Step 10: Creating an organization

Optional if you already have an organization

Create an organization and add your key to it.

# snet organization create ORGANIZATION_NAME PUBLIC_KEY

Replace ORGANIZATION_NAME by a name of your choice and replace PUBLIC_KEY by the public key associated with the private key you used previously.

If you want to join an existing organization (e.g. SNET), ask the owner to add your key before proceeding. In this tutorial we assume you’ll use SNET.

Step 11: Editing our JSON file

Edit a JSON configuration file for your service. We already have a valid service.json in project’s folder looking like this:

{
    "name": "math-operations",
    "service_spec": "src/service_spec",
    "organization": "SNET",
    "path": "",
    "price": 0,
    "endpoint": "http://localhost:7000",
    "tags": [
        "[]"
    ],
    "metadata": {
        "description": ""
    }
}

Anyway we’ll change it to add some useful information in tags and description.

{
    "name": "math-operations",
    "service_spec": "src/service_spec",
    "organization": "SNET",
    "path": "",
    "price": 0,
    "endpoint": "http://localhost:7000",
    "tags": ["tutorial", "math-operations", "basic"],
    "metadata": {
        "description": "A tutorial C++ service"
    }
}

You could also use SNET-CLI build the JSON configuration file using snet service init and answering the prompted questions.

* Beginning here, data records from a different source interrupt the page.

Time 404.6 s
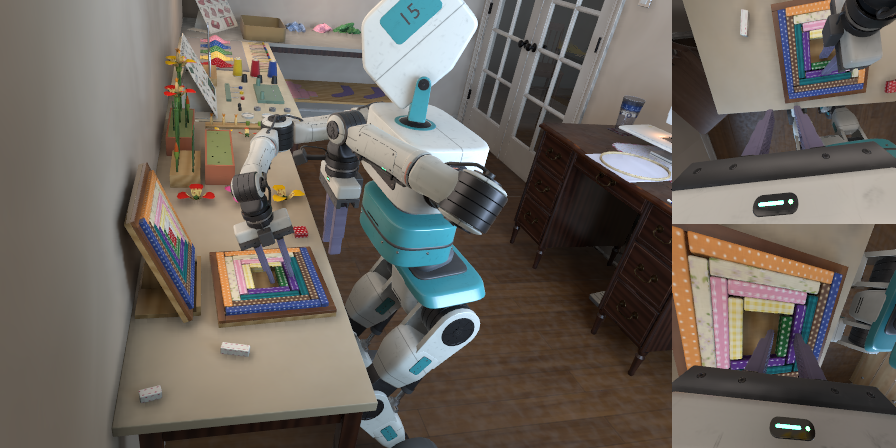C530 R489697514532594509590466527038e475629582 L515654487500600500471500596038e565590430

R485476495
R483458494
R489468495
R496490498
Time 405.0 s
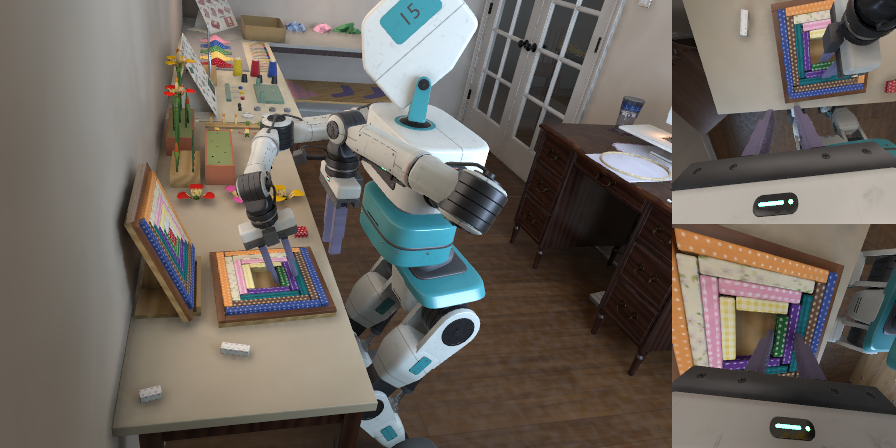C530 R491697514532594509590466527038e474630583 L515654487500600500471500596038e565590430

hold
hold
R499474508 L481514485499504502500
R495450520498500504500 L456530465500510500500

Step 12: Publish and Start Service

First, make sure you killed the server proccess started in Step 7. Then publish and start your service:

# ./publishAndStartService.sh PRIVATE_KEY

Replace PRIVATE_KEY by your private key (in Metamask: menu -> details -> export private key). This will start the SNET Daemon and your service. If everything goes well you will see the blockchain trasaction logs and then the following 3 messages (respectively from: SNET-CLI, your service and SNET Daemon):

Service published!
Server listening on 0.0.0.0:7070
DEBU[0001] starting daemon                              

You can double check if it has been properly published using

# snet organization list-services SNET

Optionally you can un-publish the service

# snet service delete SNET math-operations

Actually, since this is just a tutorial, you are expected to un-publish your service as soon as you finish the tests.

Other snet commands and options (as well as their documentation) can be found here: https://github.com/singnet/snet-cli.

Step 13: Test Service

You can test your service making requests in command line

# ./testServiceRequest.sh 12 4
[blockchain log]
    response:
        v: 3

That’s it. Remember to delete your service as explained in Step 12.